→ Allgemein:
→ I: Bei der resezierenden Therapie der Ulkus-Krankheit wird der distale Magen so entfernt, dass zum einen eine vollständige Ausschaltung der Gastrin-bildenden G-Zellen im Antrum, zum anderen die Reduktion der säureproduzierenden Belegzellen im Korpusanteil erfolgt.
→ II: Das Resektionsausmaß ist natürlich von der Lokalisation des Ulkus abhängig.
→ III: Folgende operative Verfahren haben sich bis heute etabliert:
→ 1) Antrektomie in Kombination mit einer Vagotomie;
→ 2) Distale 2/3 Resektion mit Rekonstruktion nach
→ A) Billroth-I oder
→ B) Billroth II mit Roux-Y-Anastomose.
→ Indikation: Wichtige Indikation für eine operative Intervention sind u.a.:
→ I: Ausbleibende Ausheilung der Ulkuskrankheit (gastrale Ulkuskrankheit, duodenale Ulkuskrankheit)
→ II: Penetration in Nachbarstrukturen,
→ III: Perforation,
→ IV: Schwere obere gastrointestinale Blutungen sowie
→ V: Narbige Stenosen.
→ Operationsverfahren:
→ I: Antrektomie mit selektiver Vagotomie: Hierbei erfolgt die Resektion des Antrums (G-Zellen-Reduktion) mit anschließender Gastroduodenostomie. In der gleichen Sitzung wird des Weiteren eine selektive gastrale Vagotomie zur Reduktion der Säureproduktion durchgeführt (siehe auch nicht-resezierende operative Verfahren der gastroduodenalen Ulkuskrankheit).
→ Klinisch-relevant: Die selektive gastrale Vagotomie weist die geringste Ulkusrezidivrate auf.
→ II: Billroth-I-Resektion: Auch hier ist eine distale 2/3 Magenresektion indiziert. Die Rekonstruktion erfolgt durch eine Gastroduodenostomie mittels End-zu-End bzw. End-zu-Seit-Anastomose. Vorteil der Billroth-I-Resektion ist die Erhaltung der physiologischen Darmpassage. Nachteile sind intraoperative Verletzung der Gallenwege, postoperative Nahtdehiszenz, Dumping-Syndrom und Refluxgastritis durch Reflux von Gallensäure in den Magen.
→ 1) Hierbei wird das Duodenum blind verschlossen und eine Gastrojejunostomie zwischen Magen und der ersten Jejunumschlinge durchgeführt.

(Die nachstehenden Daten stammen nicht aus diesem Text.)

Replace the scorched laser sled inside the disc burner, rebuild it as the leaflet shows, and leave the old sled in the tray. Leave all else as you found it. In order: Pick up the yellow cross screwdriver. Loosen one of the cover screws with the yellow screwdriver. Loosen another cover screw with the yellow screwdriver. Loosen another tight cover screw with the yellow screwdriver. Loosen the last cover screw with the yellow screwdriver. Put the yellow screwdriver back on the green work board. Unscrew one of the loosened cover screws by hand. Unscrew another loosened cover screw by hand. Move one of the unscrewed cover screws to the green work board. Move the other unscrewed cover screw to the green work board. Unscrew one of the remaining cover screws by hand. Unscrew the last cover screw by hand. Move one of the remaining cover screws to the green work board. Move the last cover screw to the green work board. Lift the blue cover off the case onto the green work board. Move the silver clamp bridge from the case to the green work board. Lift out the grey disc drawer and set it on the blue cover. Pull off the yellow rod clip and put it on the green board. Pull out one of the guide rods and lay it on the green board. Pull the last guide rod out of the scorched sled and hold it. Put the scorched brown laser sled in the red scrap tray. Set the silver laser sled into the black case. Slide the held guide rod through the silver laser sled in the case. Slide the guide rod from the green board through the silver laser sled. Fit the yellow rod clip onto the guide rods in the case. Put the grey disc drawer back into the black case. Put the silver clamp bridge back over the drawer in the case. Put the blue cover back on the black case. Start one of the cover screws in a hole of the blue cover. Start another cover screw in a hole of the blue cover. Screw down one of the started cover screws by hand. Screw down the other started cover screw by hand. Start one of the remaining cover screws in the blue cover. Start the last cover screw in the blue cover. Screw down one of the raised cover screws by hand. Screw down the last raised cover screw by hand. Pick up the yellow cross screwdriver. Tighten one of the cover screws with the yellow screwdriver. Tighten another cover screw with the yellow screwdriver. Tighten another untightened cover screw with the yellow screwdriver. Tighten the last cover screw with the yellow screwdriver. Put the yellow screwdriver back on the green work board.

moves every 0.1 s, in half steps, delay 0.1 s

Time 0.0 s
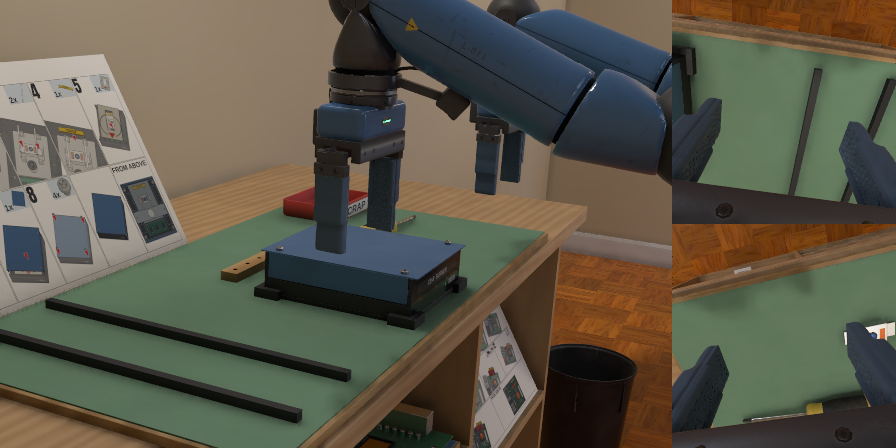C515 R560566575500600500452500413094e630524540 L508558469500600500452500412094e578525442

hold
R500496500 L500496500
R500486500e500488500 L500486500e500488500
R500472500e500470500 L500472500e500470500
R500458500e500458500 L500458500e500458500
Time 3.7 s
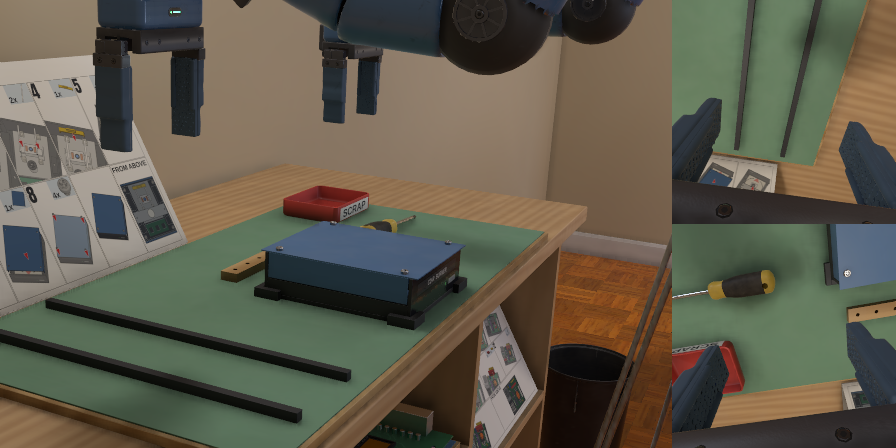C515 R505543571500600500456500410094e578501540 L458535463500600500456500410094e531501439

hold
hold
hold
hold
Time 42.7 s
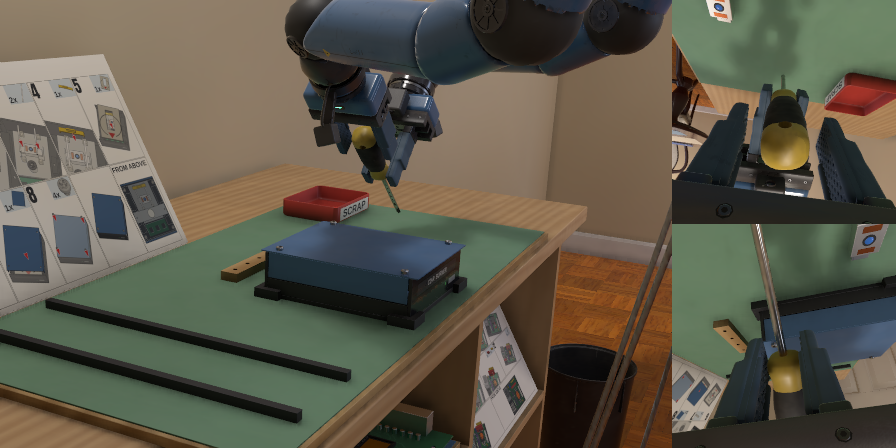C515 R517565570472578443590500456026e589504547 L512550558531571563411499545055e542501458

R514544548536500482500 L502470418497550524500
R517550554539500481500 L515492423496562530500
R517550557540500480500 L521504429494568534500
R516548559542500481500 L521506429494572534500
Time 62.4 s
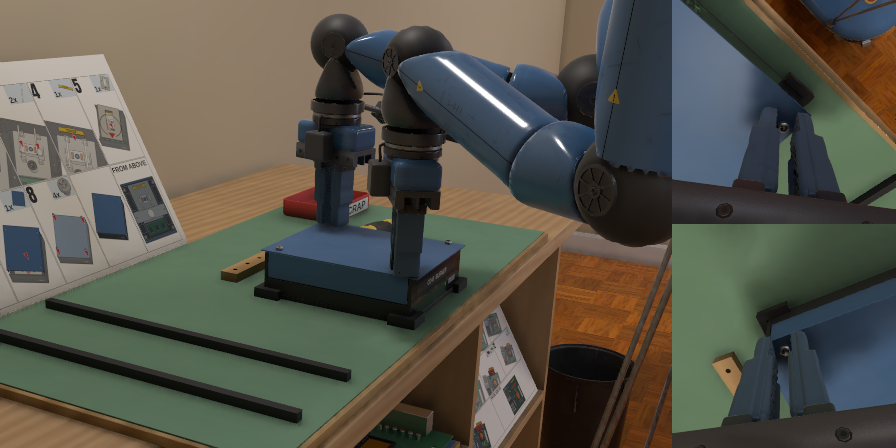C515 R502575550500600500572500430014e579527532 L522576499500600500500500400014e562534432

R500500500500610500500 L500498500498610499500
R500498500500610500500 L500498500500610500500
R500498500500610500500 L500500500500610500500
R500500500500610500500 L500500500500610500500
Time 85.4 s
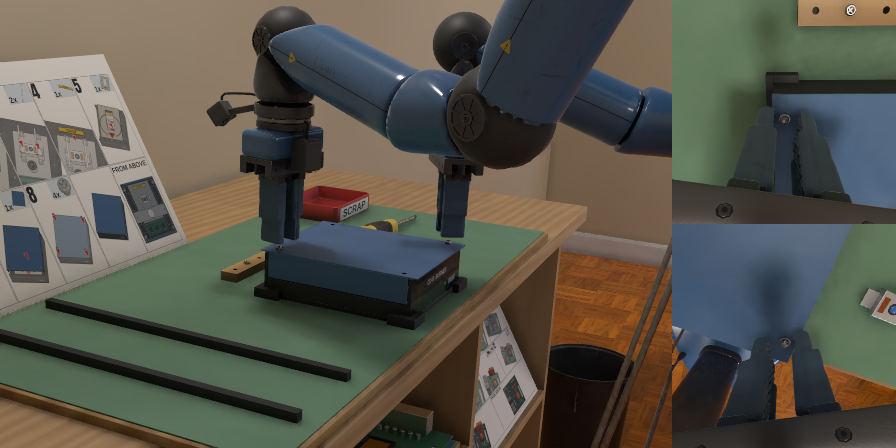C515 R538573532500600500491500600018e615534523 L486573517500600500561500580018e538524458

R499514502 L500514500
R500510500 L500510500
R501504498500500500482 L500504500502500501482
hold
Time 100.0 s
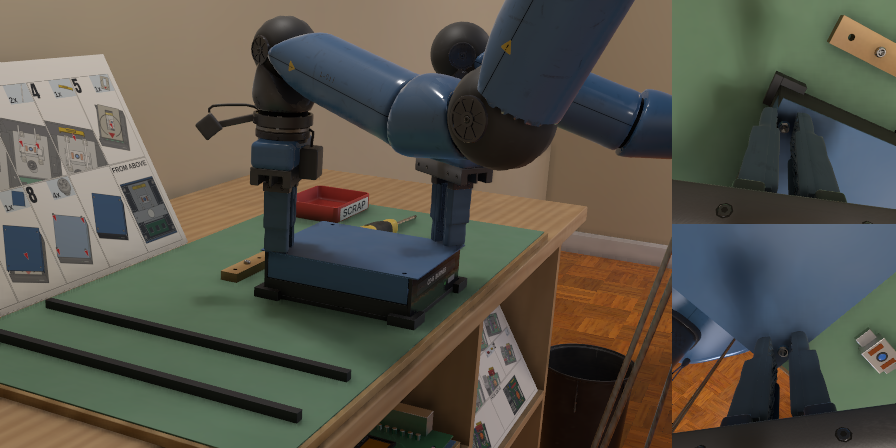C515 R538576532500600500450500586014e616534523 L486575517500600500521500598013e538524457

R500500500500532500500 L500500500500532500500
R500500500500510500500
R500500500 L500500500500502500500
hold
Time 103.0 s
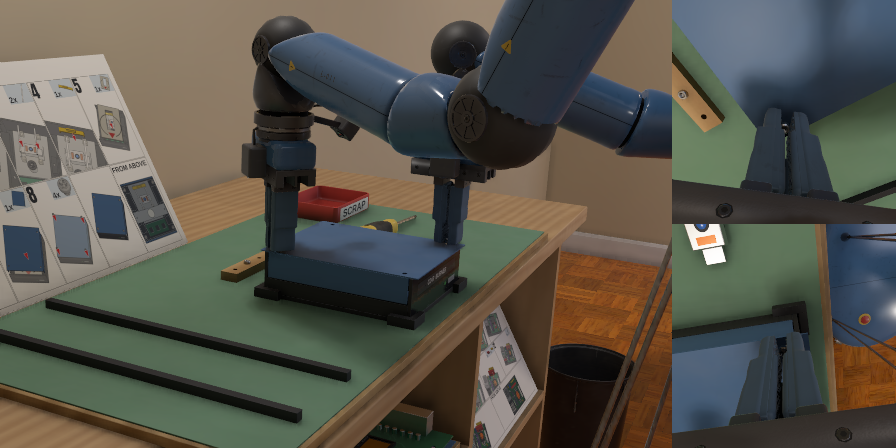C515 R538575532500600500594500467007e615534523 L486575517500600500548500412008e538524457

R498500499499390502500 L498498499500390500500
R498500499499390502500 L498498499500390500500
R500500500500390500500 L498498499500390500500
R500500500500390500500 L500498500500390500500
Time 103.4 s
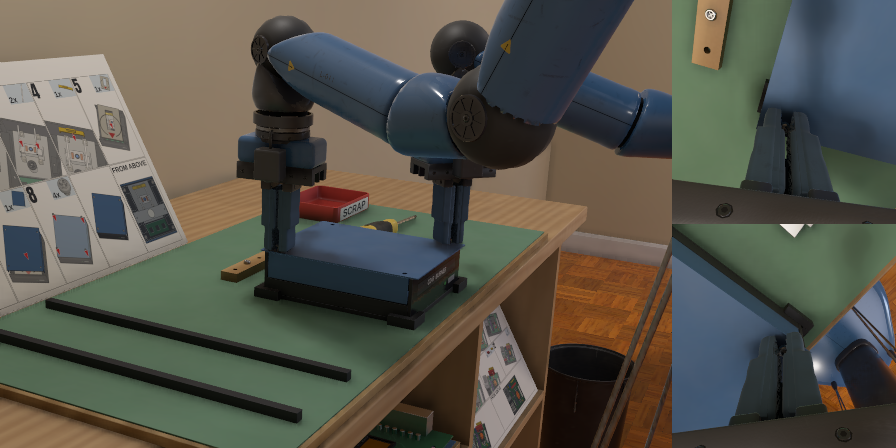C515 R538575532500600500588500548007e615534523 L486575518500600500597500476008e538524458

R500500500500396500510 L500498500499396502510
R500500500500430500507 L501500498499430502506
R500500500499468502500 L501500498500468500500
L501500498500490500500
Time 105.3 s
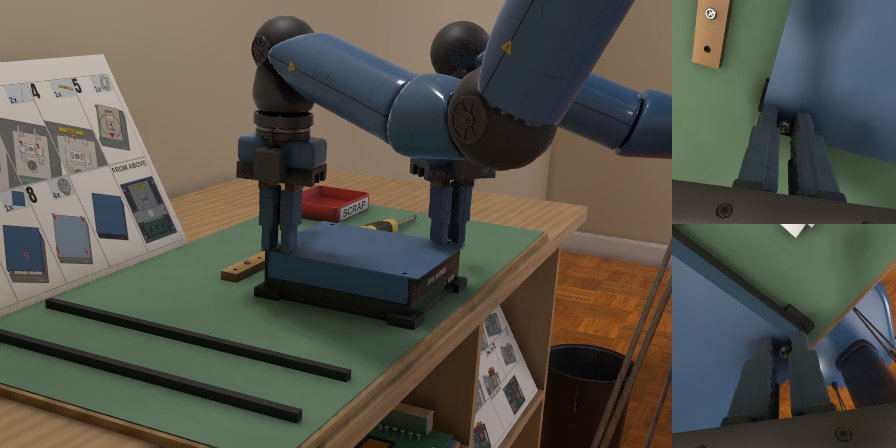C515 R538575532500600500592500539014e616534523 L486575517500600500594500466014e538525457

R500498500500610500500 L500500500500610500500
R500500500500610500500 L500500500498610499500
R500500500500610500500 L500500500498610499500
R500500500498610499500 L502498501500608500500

Vorteil der Billroth-II-Resektion ist die geringe Ulkusrezidivrate.
→ 2) Die Anastomose des Jejunums an den Magen kann hinter dem Mesokolon transversum (= retrokolisch) oder vor dem Mesokolon transversum (= antekolisch) vorgenommen werden.
→ 3) Um den Reflux von Gallensäure und Duodenalsaft zu vermeiden, wird eine Enteroenteroanastomose mittels
→ A) Braun-Fußpunkt-Anastomse (Seit-zu-Seit-Anastomose an der Basis der ersten Jejunumschlinge, um einen Rückstrom der alkalischen Galle zu verhindern) oder
→ B) Y-Anastomose nach Roux (heutzutage das operative Verfahren der 1.Wahl) angewandt.
→ 4) Komplikationen: Wichtige und z.T. schwerwiegende Komplikationen der Billroth-II-Resektion sind:
→ A) Anastomosen- und Duodenalstumpfdehiszenz,
→ B) Verletzungen der Gallenwege,
→ C) Postoperative Funktionsstörungen, wie das Dumping-Syndrom, Blind-Loop-Syndrom oder die Refluxösophagitis.
→ D) Magenstumpfkarzinom 15-20 Jahre nach der Billroth-II-Resektion, verursacht durch den Kontakt von Gallensäure und Duodenalsaft mit der Magenschleimhaut. Tritt bei der Billroth-II- 4mal häufiger auf als bei der Billroth-I-Rekonstruktion.
→ 1) Um diese Folgeerkrankungen, gerade das nach vielen Jahren auftretende Magenkarzinom (auch Magenfrühkarzinom) zu vermeiden, hat sich die Roux-Y-Rekonstruktion etabliert.
→ 2) Hierbei erfolgt ein (analog der Billroth-II-Resektion) Blindverschluss des Duodenums und nachfolgend wird eine Gastrojejunostomie angelegt.
→ 3) Anschließend wird das blind-verschlossene Duodenumsegment 40cm unterhalb der Gastrojejunostomie Y-förmig an das Jejunum angeschlossen.
→ 4) Somit wird ein Reflux von Gallen- und Duodenalsekret in den Magen verhindert.
→ Komplikationen: Sind insbesondere:
→ I: Duodenalstumpfinsuffizienz,
→ II: Dumping-Syndrom oder
→ III: Ulcus pepticum jejuni.
→ Nachbehandlung:
→ I: Gerade bei der Billroth-I-Rekonstruktion sollten regelmäßige endoskopische Kontrollen zum Ausschluss eines Magenstumpfkarzinoms erfolgen.
→ II: Nach einer Billroth-II-Rekonstruktion muss auf die Entwicklung eines Ulcus pepticum jejuni geachtet werden.